Lutte contre la "cabanisation" : vers de nouveaux outils pour les maires

Le Sénat a récemment examiné une proposition de loi visant à renforcer la lutte contre la « cabanisation », c’est-à-dire les installations et constructions illégales dans les zones naturelles, agricoles ou forestières. Ce phénomène touche de plus en plus de territoires et place souvent les maires dans des situations difficiles. Le texte apporte des outils nouveaux pour agir plus vite, notamment grâce à un rôle renforcé du préfet. Mais il soulève aussi plusieurs questions importantes : moyens humains de l’État, accompagnement des personnes concernées, équilibre entre efficacité et respect des droits.

Un texte attendu par de nombreux élus locaux confrontés à des situations complexes

Depuis plusieurs années, les situations de « cabanisation » se multiplient dans de nombreux territoires : installations illégales de caravanes, mobil-homes, habitats précaires ou constructions sans autorisation dans des zones naturelles, agricoles ou forestières.

Ces situations sont toujours complexes. Elles peuvent poser de vrais problèmes de sécurité — notamment en zone inondable ou exposée au risque incendie — mais aussi créer des tensions locales, fragiliser des terres agricoles ou dégrader des espaces naturels.

Dans le même temps, derrière ces situations, il y a parfois des réalités humaines et sociales difficiles : précarité, crise du logement, choix d’habitat alternatif ou absence de solution adaptée.

Le texte examiné au Sénat ne règle pas tout. Mais il peut donner des outils supplémentaires pour agir plus rapidement dans certains cas.

Des procédures aujourd’hui trop longues et difficiles

Actuellement, les maires disposent déjà de moyens juridiques pour agir : mise en demeure, astreintes financières, refus de raccordement aux réseaux ou recours devant le tribunal pour demander une démolition.

Mais sur le terrain, beaucoup d’élus le disent clairement : les procédures sont longues, complexes et parfois décourageantes, surtout dans les petites communes sans service urbanisme structuré.

Dans certains cas, les procédures peuvent prendre plusieurs années avant d’aboutir. Pendant ce temps, les installations se pérennisent et les difficultés s’aggravent.

Le texte adopté par le Sénat cherche donc à accélérer les délais d’intervention.

Un rôle renforcé du préfet indispensable pour les petites communes

L’une des principales évolutions du texte est de permettre au maire de confier certaines procédures à la préfecture.

Concrètement, les services de l’État pourront dresser les procès-verbaux d’infraction et, dans certains cas, engager eux-mêmes les procédures de démolition.

Pour beaucoup de petites communes rurales, c’est une avancée importante.
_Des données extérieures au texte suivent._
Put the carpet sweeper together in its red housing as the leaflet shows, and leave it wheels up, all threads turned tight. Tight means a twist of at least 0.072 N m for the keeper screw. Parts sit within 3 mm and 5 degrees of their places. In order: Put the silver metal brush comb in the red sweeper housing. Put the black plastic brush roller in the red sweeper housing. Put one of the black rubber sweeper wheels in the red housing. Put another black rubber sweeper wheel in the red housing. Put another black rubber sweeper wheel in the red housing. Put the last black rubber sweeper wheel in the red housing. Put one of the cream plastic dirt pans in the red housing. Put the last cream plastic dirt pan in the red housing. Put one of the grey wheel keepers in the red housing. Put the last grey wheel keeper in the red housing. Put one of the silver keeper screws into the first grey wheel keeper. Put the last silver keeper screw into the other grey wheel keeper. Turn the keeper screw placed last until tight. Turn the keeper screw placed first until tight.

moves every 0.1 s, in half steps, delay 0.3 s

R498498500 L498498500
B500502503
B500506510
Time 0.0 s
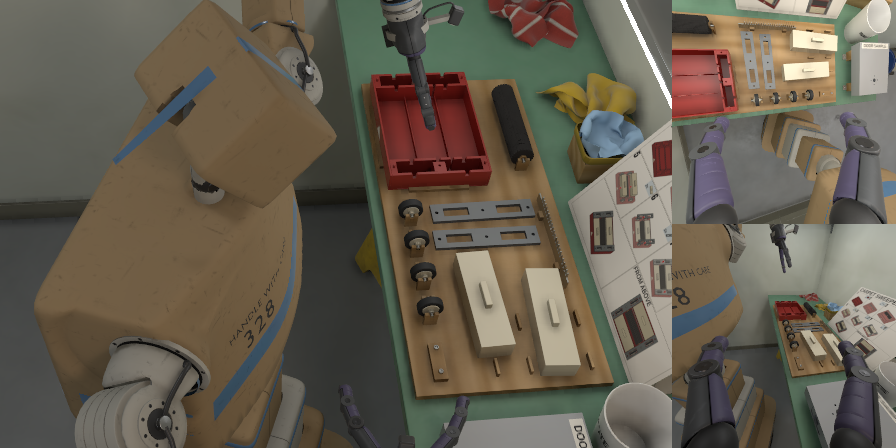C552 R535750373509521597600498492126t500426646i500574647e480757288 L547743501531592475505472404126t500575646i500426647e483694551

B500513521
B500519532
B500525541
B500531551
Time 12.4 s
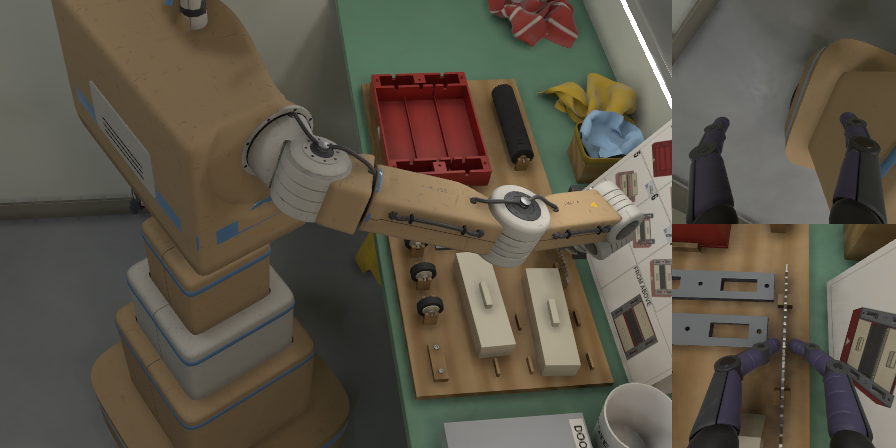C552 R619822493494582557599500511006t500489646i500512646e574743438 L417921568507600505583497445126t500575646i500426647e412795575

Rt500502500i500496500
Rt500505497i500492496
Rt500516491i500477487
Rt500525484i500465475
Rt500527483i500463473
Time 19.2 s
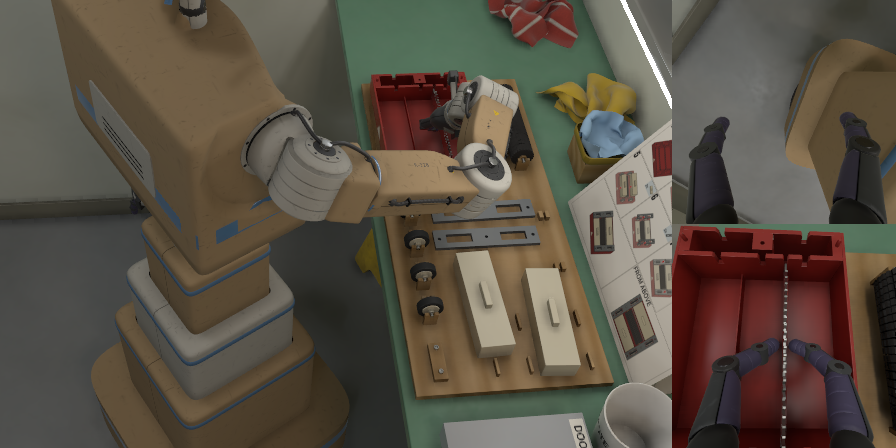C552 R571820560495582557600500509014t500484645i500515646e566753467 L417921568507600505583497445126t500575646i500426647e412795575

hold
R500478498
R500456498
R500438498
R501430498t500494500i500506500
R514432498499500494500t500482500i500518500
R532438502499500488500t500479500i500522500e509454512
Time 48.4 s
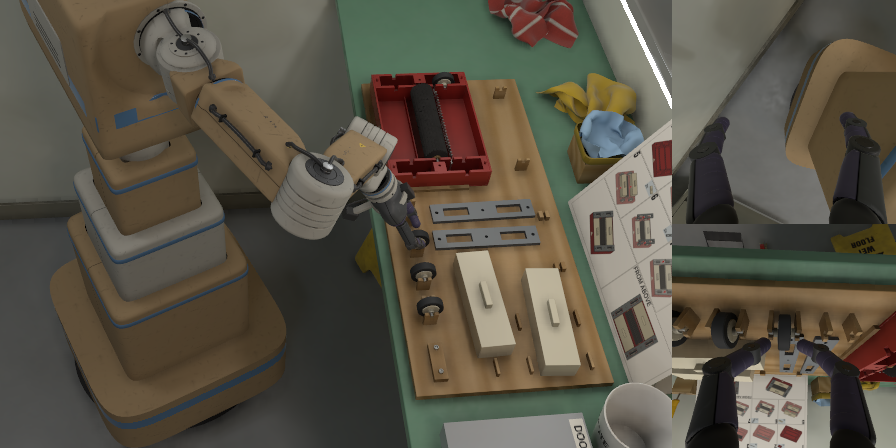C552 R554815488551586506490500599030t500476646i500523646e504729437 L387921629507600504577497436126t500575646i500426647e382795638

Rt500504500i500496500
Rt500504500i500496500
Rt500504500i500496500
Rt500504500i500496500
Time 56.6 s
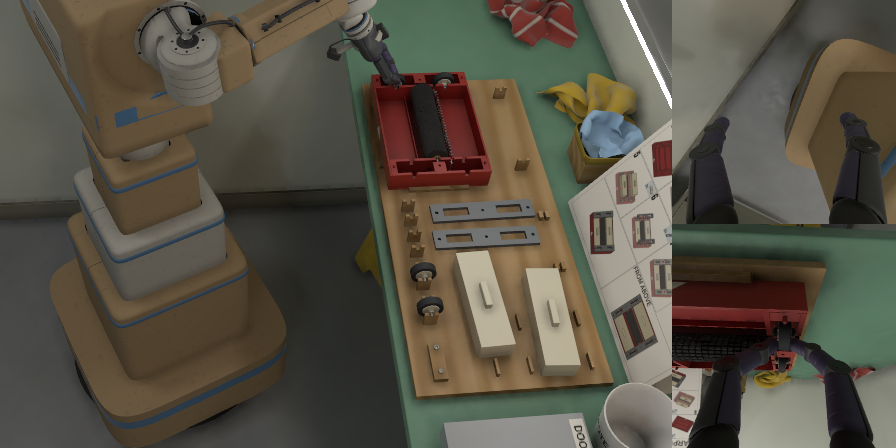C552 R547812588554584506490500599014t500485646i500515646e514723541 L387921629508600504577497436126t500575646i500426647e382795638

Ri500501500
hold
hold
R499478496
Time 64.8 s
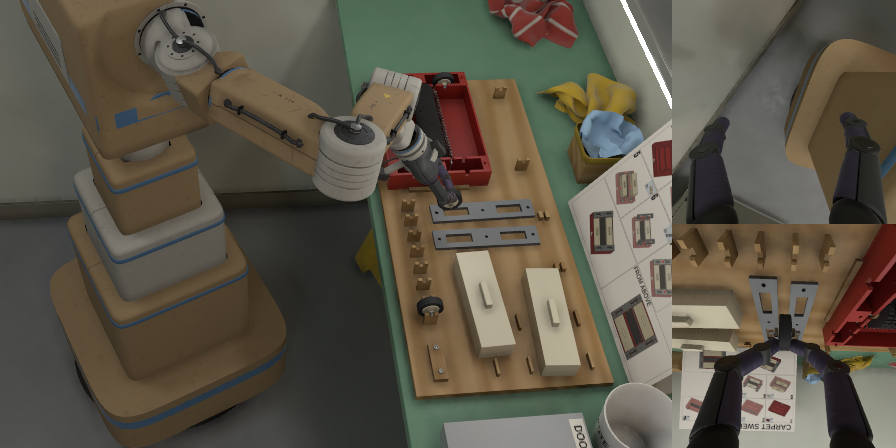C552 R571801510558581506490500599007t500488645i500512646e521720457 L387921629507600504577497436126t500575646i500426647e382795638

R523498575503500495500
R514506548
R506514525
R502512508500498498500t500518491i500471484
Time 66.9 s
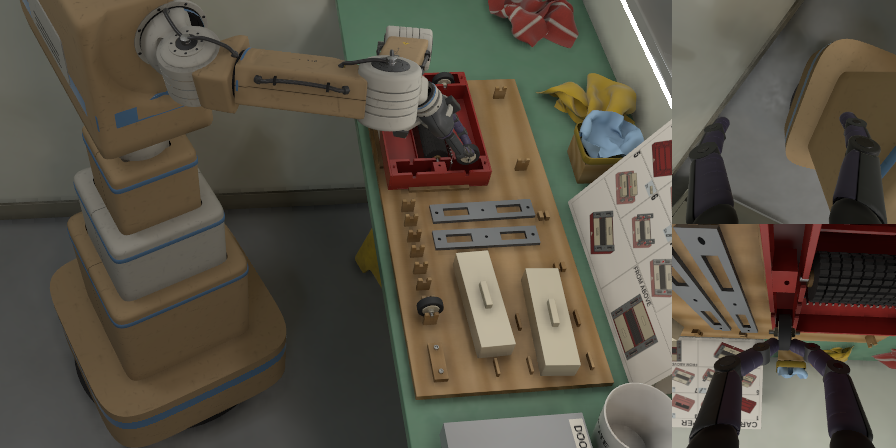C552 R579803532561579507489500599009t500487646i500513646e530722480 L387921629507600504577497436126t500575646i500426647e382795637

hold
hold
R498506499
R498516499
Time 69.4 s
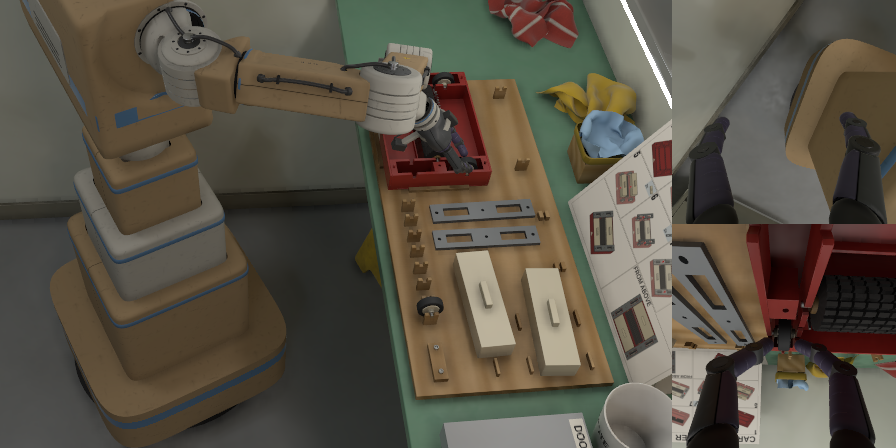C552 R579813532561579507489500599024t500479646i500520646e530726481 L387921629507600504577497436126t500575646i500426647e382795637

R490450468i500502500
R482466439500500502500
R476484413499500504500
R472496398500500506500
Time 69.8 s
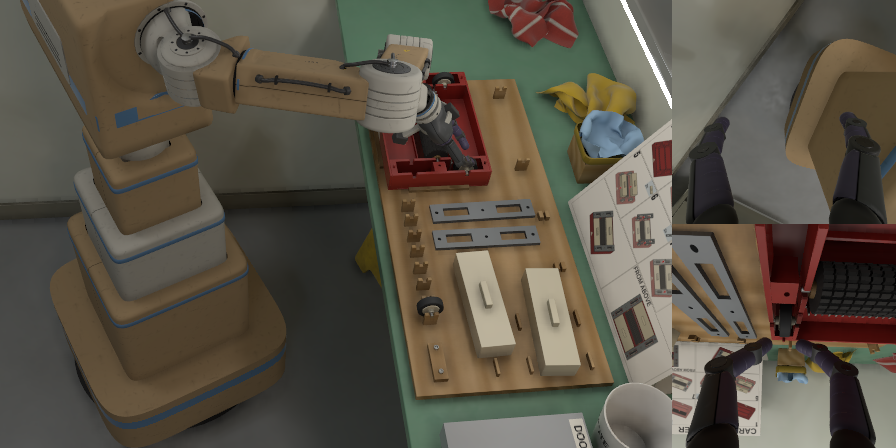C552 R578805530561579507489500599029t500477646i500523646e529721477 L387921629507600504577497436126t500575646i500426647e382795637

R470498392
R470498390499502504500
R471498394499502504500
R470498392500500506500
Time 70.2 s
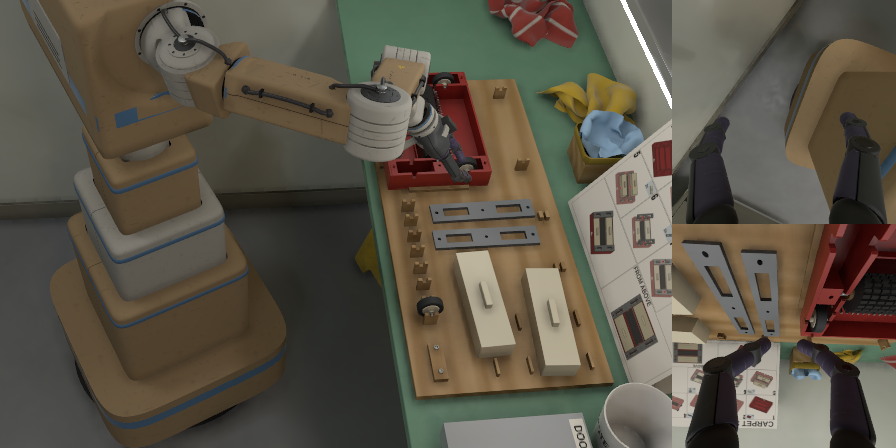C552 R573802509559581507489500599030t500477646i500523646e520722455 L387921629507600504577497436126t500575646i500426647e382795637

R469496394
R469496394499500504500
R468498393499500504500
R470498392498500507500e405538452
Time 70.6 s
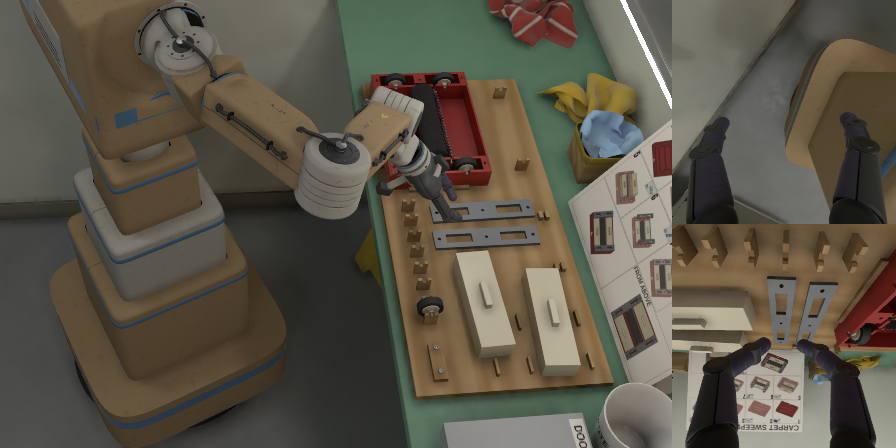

Les maires ne disposent pas toujours des moyens techniques, juridiques ou humains pour conduire seuls des procédures longues, sensibles et parfois conflictuelles.

Cette possibilité de s’appuyer davantage sur l’État répond à une demande forte des élus locaux.

Mais une question essentielle demeure : avec quels moyens humains ?

Aujourd’hui, en Ariège, à peine un demi-poste est affecté à ces questions en préfecture. Chacun comprend donc qu’un renforcement des procédures ne pourra être efficace sans un véritable renforcement des moyens de l’État sur le terrain.

Des avancées utiles… mais aussi des points de vigilance

Le texte comporte plusieurs mesures qui peuvent améliorer la réactivité des pouvoirs publics :

Ces outils peuvent être utiles pour éviter que certaines situations ne deviennent irréversibles.

Mais plusieurs dispositions appellent aussi à la vigilance.

Le texte élargit fortement les possibilités de démolition d’office et réduit certaines garanties pour les occupants. Le risque d’une approche trop uniforme existe alors que les situations sont très différentes d’un territoire à l’autre, d’un cas à l’autre.

Il faut trouver un équilibre : être ferme face aux installations illégales qui mettent en danger les personnes ou dégradent durablement nos espaces naturels et agricoles, sans pour autant ignorer les réalités sociales et humaines.

La lutte contre la cabanisation ne peut pas reposer uniquement sur des mesures répressives. Elle doit aussi s’accompagner d’un travail de prévention, d’information des élus et de réponses plus larges aux difficultés d’accès au logement.

Après son adoption par le Sénat, cette proposition de loi a désormais été transmise à l’Assemblée nationale, où elle devra être discutée. Les débats permettront, je l’espère, de continuer à améliorer ce texte afin de trouver un équilibre entre efficacité de l’action publique, soutien aux élus locaux et respect des situations humaines.